見雲柔哲垂眸不語,她又道,“昨日皇上龍顏震怒,把懋嬪降為景貴人關在佛堂為姐姐祈福,蓮妃也自行請罪降了貴嬪,想來確是她們造謠生事……姐姐可還願意見皇上?”

“我並非不知她們誇大其詞盼我出事,也信皇上冊立新人必有緣故,只是他先瞞了我才致此事徒生波瀾,所以見了難免心煩,便暫且不想見了。”

兩人心中俱想起淑妃生大皇子時的前車之鑒。

“不想見便不見,姐姐養好身子要緊,我陪著姐姐想怎麽快活便怎麽快活!”

“你呀……”

*

上元節朝會,皇後誕下龍鳳胎之喜昭告天下,皇帝在龍椅上難掩笑意,反覆感慨自己也是皇三子繼位,天意註定要將皇位傳於皇後嫡子。

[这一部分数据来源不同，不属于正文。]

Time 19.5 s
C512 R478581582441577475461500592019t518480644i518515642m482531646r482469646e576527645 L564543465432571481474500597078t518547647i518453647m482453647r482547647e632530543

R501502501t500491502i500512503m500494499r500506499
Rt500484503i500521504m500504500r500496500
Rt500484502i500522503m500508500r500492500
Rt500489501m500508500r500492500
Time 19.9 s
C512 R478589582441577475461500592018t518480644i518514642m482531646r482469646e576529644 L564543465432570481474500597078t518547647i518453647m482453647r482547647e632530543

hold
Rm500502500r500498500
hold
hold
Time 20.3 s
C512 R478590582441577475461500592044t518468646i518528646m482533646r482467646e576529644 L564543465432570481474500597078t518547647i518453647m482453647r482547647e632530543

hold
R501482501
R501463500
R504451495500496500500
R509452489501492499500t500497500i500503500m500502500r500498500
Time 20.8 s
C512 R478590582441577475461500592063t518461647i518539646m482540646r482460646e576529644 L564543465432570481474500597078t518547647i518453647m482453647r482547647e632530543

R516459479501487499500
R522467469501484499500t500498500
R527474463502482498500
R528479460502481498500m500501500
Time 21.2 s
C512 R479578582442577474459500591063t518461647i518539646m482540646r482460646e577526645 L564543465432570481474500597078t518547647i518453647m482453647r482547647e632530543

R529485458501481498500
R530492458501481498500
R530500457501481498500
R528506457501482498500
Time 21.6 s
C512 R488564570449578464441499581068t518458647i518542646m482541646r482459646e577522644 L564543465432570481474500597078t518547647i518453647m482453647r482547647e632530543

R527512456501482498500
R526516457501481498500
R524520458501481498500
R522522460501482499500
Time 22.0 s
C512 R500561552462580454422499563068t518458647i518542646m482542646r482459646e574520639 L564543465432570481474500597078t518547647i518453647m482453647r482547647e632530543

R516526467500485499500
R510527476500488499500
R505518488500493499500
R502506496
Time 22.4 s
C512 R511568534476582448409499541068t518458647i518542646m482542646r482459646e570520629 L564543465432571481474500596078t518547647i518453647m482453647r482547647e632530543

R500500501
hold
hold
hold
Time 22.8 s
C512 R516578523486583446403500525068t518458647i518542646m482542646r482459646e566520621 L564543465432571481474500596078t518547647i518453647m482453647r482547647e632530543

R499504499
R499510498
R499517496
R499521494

福寧宮上下皆按皇後儀制賞了一年的份例,連帶雲氏全族也得了厚賞。

太後當日便親去福寧宮探望皇後和皇孫,抱著昊宸笑不攏嘴,“跟皇上剛出生時簡直一模一樣~”

垂窈姑姑曾做過皇帝乳母,在一旁附和打趣,“依奴婢看比皇上小時候還俊俏呢~”

“這都是皇後的功勞。”君珩笑著瞥向一旁的卓公公,他無奈地搖了搖頭。

這意味著主殿的大門依然緊閉。

一連幾日如此,君珩肉眼可見地慌了。

【作者有話說】

註①:扶光指太陽,柔甲指地上的小草,望舒指月亮。此句指太陽落山,月亮升空。

很高興女主在明知事有蹊蹺的情況下仍然選擇先讓自己開心,就讓男主下一章繼續追妻去吧!